In brief

Strength of right-wing bloc leaves Netanyahu well placed to secure another term in government

Centrist White and Blue alliance performs better than expected, but left-wing and Arab parties lose ground

Benjamin Netanyahu.
Benjamin Netanyahu. Author: US Department of State
A bloc of right-wing and far-right parties got 65 of 120 seats at yesterday’s Israeli Parliament election, leaving Prime Minister Benjamin Netanyahu well placed to secure another term. His Likud party won 35 seats, the same number as the main opposition alliance, centrist White and Blue. Arab parties lose ground, as do Israeli left-wing forces.

Besides Likud, the right-wing bloc is made up of religious ultra-Orthodox Shas (Sephardite-Haredim, 8 seats) and United Judaism of the Torah (Ashkenazi-Haredim, also 8 seats), plus Yisrael Beytenu (secular nationalist right, 5 seats), the United Right coalition (far-right, 5 seats) and Kulanu (right-of-centre, 4 seats). During the election campaign, Netanyahu was confident that these parties would agree to form a post-election conservative nationalist majority, as it now seems likely to happen.
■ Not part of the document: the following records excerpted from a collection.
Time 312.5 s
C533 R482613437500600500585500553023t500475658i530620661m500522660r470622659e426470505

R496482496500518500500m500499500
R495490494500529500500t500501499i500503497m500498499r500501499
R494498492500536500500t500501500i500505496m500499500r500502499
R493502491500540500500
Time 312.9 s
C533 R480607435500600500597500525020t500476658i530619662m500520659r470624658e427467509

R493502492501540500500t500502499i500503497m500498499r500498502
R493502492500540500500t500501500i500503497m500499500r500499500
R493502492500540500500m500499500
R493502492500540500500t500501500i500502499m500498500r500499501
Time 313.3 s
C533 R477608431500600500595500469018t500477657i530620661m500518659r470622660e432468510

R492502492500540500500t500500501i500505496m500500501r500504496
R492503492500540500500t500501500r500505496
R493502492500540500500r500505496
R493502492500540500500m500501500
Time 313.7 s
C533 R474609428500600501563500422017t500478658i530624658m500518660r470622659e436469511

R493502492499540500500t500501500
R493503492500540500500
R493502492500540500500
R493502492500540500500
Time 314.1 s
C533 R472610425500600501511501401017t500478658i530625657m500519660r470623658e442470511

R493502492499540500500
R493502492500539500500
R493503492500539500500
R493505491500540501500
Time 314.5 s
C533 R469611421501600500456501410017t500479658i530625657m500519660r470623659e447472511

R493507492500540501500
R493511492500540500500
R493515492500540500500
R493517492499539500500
White and Blue, which for the first time ran as an alliance, achieved a better result than predicted by polls, but the collapse of parties to their left makes it unfeasible that an alternative majority can be put together. The Labor Party, with 6 seats, got its worst result ever. Left-wing pacifist Meretz gained a mere 4 seats.

The result of the two Arab alliances is not much better. The joint list made up by communist Hadash and Arab nationalist Ta’al won 6 seats. The other alliance, consisting of the United Arab List and Balad, got 4. This is a combined 10 seats, less than 13 reached by those four parties in 2015 when they ran under the umbrella of the Joint List.

An explanation for the losses of the Arab lists may be the impact of some calls to electoral boycott among Israeli Arabs. According to some exit polls, these calls have caused that turnout of the Israeli Arab population has been smaller than on previous elections.